Федоров называет подобный процесс: «психофизиологической регуляцией».
Для нашего мыслителя человечество (начиная с Адама) во всей его целокупности – одна семья.
Не любовь к Богу, а сакрализация отцов движет философом. Федоровская родственно-отеческая нравственность смахивает на первобытный культ предков. Поклонение умершим – прародителям и сородичам.
Только в данном случае не пращуры магически участвуют в жизни «детей», а, наоборот, потомки «заботятся» об умерших отцах.
И, пользуясь достижениями науки – научной магией, вызывают предков к вечной жизни.
И праведных, и грешных.
Федорову близка идея апокатастасиса христианских богословов Оригена и Григория Нисского – «восстановление всего мира, без всяких исключений, в обо́женое состояние».
Такое впечатление, что коллективный древний пращур заклял нашего философа. Заколдовал. Превратил в почитателя праха. И тот, зомби, всю жизнь страстно проповедовал общее дело восхваления и воскрешения умерших отцов.
Не правда ли, веет древнеегипетским холодком Подземного царства мертвых?
В теории Федорова также чувствуются отсветы «великого деланья».
Средневековые алхимики говорили о достижении физического «бессмертия», которое, впрочем, измерялось тысячью годами. Это так. Далее, согласно ученым мужам, наступает трансформация – возвращение к своему «потерянному», «забытому» состоянию. К первоматерии. К вечному Свету, частицей которого человек изначально был.
У Мирче Элиаде читаем: «…для воскрешения мертвые тела должны быть испытаны Огнем и всеми Видами Страдания, ибо без страдания и смерти нельзя достичь Вечной Жизни. Мучения всегда приводили к смерти.

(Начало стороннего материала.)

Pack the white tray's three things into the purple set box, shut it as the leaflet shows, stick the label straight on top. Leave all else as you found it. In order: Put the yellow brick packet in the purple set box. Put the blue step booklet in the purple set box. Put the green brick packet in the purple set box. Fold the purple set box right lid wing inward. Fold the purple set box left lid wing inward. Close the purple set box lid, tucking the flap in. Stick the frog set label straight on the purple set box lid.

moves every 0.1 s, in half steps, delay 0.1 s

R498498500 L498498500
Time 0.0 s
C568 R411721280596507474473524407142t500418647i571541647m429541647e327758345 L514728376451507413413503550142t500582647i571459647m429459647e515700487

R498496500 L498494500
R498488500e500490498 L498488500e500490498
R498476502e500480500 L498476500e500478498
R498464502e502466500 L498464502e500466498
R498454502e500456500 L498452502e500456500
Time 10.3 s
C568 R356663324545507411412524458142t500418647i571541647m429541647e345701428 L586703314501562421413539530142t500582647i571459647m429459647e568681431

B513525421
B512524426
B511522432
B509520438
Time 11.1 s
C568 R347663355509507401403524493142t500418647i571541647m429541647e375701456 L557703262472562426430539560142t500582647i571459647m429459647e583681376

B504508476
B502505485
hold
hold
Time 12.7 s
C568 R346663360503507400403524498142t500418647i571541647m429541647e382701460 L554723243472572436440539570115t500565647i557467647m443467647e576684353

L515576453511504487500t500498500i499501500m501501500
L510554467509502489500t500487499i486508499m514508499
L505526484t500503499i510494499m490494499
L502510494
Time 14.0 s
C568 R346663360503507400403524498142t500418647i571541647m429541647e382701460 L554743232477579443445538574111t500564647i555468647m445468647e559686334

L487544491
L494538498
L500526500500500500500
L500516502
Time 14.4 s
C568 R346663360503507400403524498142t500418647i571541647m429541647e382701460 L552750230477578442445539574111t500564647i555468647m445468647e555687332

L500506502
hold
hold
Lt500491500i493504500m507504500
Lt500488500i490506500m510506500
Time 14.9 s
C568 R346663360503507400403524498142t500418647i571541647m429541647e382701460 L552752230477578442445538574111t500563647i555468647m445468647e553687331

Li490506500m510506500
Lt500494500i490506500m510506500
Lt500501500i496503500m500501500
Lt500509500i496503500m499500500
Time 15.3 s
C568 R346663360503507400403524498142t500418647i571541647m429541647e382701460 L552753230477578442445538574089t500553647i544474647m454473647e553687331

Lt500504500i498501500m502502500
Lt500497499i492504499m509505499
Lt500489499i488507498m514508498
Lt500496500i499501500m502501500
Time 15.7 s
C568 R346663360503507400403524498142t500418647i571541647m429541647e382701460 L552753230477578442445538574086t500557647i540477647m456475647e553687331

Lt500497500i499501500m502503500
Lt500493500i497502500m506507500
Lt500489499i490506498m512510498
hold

Не было никакой надежды на „воскрешение“ на трансцендентном уровне без предварительной смерти»[6].
В сравнении с пресной федоровской литургией, алхимический Opus Magnum, полный метафор, экспрессии, поэзии и страсти, – приключенческий роман.
Средневековые алхимики «спроецировали на Материю инициационную функцию страдания. Благодаря алхимическим операциям, соответствующим „мучениям“, „Смерти“ и „воскрешению“, субстанция изменяется, то есть становится трансцендентной: она обращается в „Золото“. Золото, повторим, является символом бессмертия… Таким образом, алхимическая трансмутация тождественна достижению материей совершенства: в христианских терминах – ее искуплению»[7].
Дабы жить экстатической жизнью в Боге.
Но и это не все.
Не все так просто.
Читатель чувствует иной, скрытый прообраз в философии Федорова. Где «коллективный пращур» оборачивается всамделишным Отцом Небесным.